The Fed is also watching the housing sector carefully for signs that the slowdown there will have an adverse impact on future CPI numbers. Housing is weighted to represent 25 percent of the index. To calculate housing costs, the government looks at rents.

"When there is a big drop in housing, everyone who was going to buy stops and starts renting because they think they should wait to see how low prices drop," says Owen. "This increases the demand for rental housing, which is ironic for the Fed because it could raise the CPI, causing them to raise rates. And housing will decline more, so the CPI gets worse, not better. So, the Fed is watching the housing market carefully because they don't want to accelerate the decline in prices."

This week, DataQuick reported that the number of new and existing homes sold in southern California last month was the lowest in 10 years. And prices have leveled off. The median price was $484,000, the same as September, but up 2.3 percent from October a year ago. DataQuick reports that year-over-year increases have been in the single-digit range for the past seven months and are expected to be slightly negative by the end of this year or early next year.

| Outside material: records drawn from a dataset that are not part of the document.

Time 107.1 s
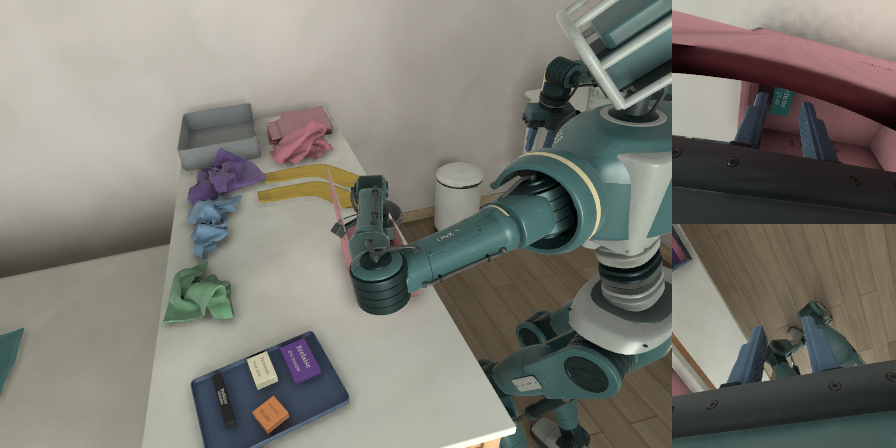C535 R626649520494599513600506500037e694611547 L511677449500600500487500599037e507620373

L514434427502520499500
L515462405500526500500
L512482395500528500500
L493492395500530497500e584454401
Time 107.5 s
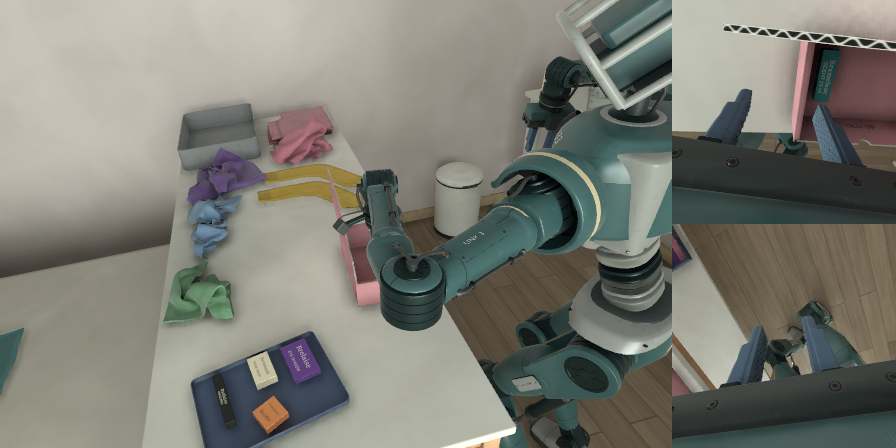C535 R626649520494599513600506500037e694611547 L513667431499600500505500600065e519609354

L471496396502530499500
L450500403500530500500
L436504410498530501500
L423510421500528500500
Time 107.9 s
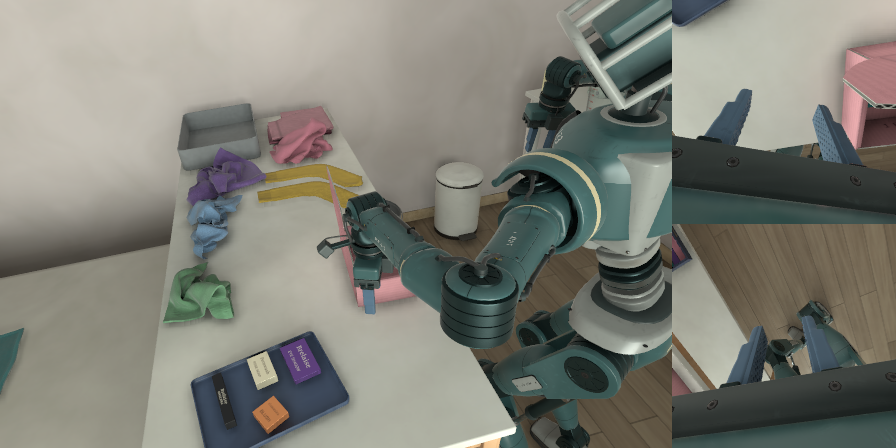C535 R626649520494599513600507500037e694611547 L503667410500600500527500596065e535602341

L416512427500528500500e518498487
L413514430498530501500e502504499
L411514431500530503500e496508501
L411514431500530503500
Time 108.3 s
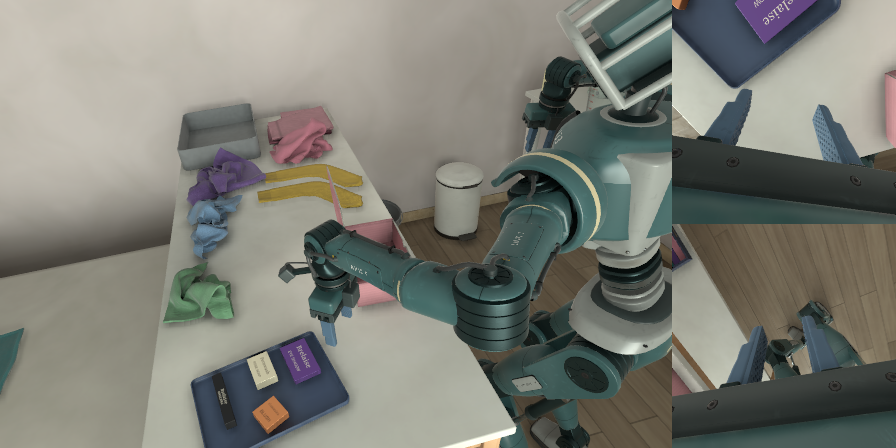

One of the largest factors in the falling CPI last month was the drop in gasoline prices. Energy prices in October were down 7.0 percent from September, which was down 7.2 percent from August.

The falling prices at the pump could augur well for upcoming holiday sales, says Scott Brown, chief economist at Raymond James & Associates in St. Petersburg, Fla. When gasoline prices move up or down, "there is a lag effect ... on consumer spending," he explains. "People are still working off the $3 a gallon they paid this summer, but once they work through those credit-card bills, they will feel better about the outlook."

As a result, Mr. Brown, says he is "cautiously optimistic" about the prospects for the holiday retail sales.